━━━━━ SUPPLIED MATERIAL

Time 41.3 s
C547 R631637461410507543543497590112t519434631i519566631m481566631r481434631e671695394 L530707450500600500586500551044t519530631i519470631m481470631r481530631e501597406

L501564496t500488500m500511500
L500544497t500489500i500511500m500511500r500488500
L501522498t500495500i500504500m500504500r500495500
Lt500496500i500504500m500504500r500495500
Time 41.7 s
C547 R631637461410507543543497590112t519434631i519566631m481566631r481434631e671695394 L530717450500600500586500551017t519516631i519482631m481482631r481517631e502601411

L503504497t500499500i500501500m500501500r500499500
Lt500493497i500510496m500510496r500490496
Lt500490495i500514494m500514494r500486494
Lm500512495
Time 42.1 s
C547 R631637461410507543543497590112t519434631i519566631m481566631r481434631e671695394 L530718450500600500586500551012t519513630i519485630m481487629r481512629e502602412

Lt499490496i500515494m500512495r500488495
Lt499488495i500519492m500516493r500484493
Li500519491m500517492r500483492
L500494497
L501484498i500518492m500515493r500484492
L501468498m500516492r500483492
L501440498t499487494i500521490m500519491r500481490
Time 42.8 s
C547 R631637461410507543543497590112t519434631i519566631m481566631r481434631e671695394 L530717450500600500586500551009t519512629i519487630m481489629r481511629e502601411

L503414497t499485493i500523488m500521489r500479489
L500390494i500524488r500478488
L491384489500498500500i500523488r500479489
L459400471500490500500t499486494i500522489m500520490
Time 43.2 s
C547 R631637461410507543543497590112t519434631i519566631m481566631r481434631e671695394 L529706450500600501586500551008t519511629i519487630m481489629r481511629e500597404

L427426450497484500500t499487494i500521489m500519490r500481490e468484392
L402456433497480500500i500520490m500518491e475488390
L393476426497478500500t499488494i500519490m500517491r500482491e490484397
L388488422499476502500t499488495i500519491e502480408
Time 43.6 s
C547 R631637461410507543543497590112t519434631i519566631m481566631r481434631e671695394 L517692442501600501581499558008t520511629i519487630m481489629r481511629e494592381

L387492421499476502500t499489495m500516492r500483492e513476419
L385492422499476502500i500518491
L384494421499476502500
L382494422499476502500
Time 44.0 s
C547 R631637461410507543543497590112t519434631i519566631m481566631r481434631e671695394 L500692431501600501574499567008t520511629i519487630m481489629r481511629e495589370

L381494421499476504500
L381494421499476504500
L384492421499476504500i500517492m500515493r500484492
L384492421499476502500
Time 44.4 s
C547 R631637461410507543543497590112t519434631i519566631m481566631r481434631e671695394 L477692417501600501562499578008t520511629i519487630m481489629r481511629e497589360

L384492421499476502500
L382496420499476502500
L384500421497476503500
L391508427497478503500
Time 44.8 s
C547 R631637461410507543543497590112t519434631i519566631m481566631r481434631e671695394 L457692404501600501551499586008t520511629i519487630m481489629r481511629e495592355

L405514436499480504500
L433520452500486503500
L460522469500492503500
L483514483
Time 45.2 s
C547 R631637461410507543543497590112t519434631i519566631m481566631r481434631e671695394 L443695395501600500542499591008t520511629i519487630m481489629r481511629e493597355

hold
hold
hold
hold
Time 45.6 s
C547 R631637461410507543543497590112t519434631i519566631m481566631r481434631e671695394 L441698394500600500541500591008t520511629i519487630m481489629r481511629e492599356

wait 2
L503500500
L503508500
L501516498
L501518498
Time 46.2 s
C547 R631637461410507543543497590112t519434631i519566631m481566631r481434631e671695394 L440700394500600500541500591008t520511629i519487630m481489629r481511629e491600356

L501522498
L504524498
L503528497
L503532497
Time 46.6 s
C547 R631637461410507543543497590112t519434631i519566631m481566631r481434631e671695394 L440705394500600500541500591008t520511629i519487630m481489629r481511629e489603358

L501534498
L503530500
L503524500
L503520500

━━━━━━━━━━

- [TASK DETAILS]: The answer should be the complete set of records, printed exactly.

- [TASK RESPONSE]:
Time 41.3 s
C547 R631637461410507543543497590112t519434631i519566631m481566631r481434631e671695394 L530707450500600500586500551044t519530631i519470631m481470631r481530631e501597406

L501564496t500488500m500511500
L500544497t500489500i500511500m500511500r500488500
L501522498t500495500i500504500m500504500r500495500
Lt500496500i500504500m500504500r500495500
Time 41.7 s
C547 R631637461410507543543497590112t519434631i519566631m481566631r481434631e671695394 L530717450500600500586500551017t519516631i519482631m481482631r481517631e502601411

L503504497t500499500i500501500m500501500r500499500
Lt500493497i500510496m500510496r500490496
Lt500490495i500514494m500514494r500486494
Lm500512495
Time 42.1 s
C547 R631637461410507543543497590112t519434631i519566631m481566631r481434631e671695394 L530718450500600500586500551012t519513630i519485630m481487629r481512629e502602412

Lt499490496i500515494m500512495r500488495
Lt499488495i500519492m500516493r500484493
Li500519491m500517492r500483492
L500494497
L501484498i500518492m500515493r500484492
L501468498m500516492r500483492
L501440498t499487494i500521490m500519491r500481490
Time 42.8 s
C547 R631637461410507543543497590112t519434631i519566631m481566631r481434631e671695394 L530717450500600500586500551009t519512629i519487630m481489629r481511629e502601411

L503414497t499485493i500523488m500521489r500479489
L500390494i500524488r500478488
L491384489500498500500i500523488r500479489
L459400471500490500500t499486494i500522489m500520490
Time 43.2 s
C547 R631637461410507543543497590112t519434631i519566631m481566631r481434631e671695394 L529706450500600501586500551008t519511629i519487630m481489629r481511629e500597404

L427426450497484500500t499487494i500521489m500519490r500481490e468484392
L402456433497480500500i500520490m500518491e475488390
L393476426497478500500t499488494i500519490m500517491r500482491e490484397
L388488422499476502500t499488495i500519491e502480408
Time 43.6 s
C547 R631637461410507543543497590112t519434631i519566631m481566631r481434631e671695394 L517692442501600501581499558008t520511629i519487630m481489629r481511629e494592381

L387492421499476502500t499489495m500516492r500483492e513476419
L385492422499476502500i500518491
L384494421499476502500
L382494422499476502500
Time 44.0 s
C547 R631637461410507543543497590112t519434631i519566631m481566631r481434631e671695394 L500692431501600501574499567008t520511629i519487630m481489629r481511629e495589370

L381494421499476504500
L381494421499476504500
L384492421499476504500i500517492m500515493r500484492
L384492421499476502500
Time 44.4 s
C547 R631637461410507543543497590112t519434631i519566631m481566631r481434631e671695394 L477692417501600501562499578008t520511629i519487630m481489629r481511629e497589360

L384492421499476502500
L382496420499476502500
L384500421497476503500
L391508427497478503500
Time 44.8 s
C547 R631637461410507543543497590112t519434631i519566631m481566631r481434631e671695394 L457692404501600501551499586008t520511629i519487630m481489629r481511629e495592355

L405514436499480504500
L433520452500486503500
L460522469500492503500
L483514483
Time 45.2 s
C547 R631637461410507543543497590112t519434631i519566631m481566631r481434631e671695394 L443695395501600500542499591008t520511629i519487630m481489629r481511629e493597355

hold
hold
hold
hold
Time 45.6 s
C547 R631637461410507543543497590112t519434631i519566631m481566631r481434631e671695394 L441698394500600500541500591008t520511629i519487630m481489629r481511629e492599356

wait 2
L503500500
L503508500
L501516498
L501518498
Time 46.2 s
C547 R631637461410507543543497590112t519434631i519566631m481566631r481434631e671695394 L440700394500600500541500591008t520511629i519487630m481489629r481511629e491600356

L501522498
L504524498
L503528497
L503532497
Time 46.6 s
C547 R631637461410507543543497590112t519434631i519566631m481566631r481434631e671695394 L440705394500600500541500591008t520511629i519487630m481489629r481511629e489603358

L501534498
L503530500
L503524500
L503520500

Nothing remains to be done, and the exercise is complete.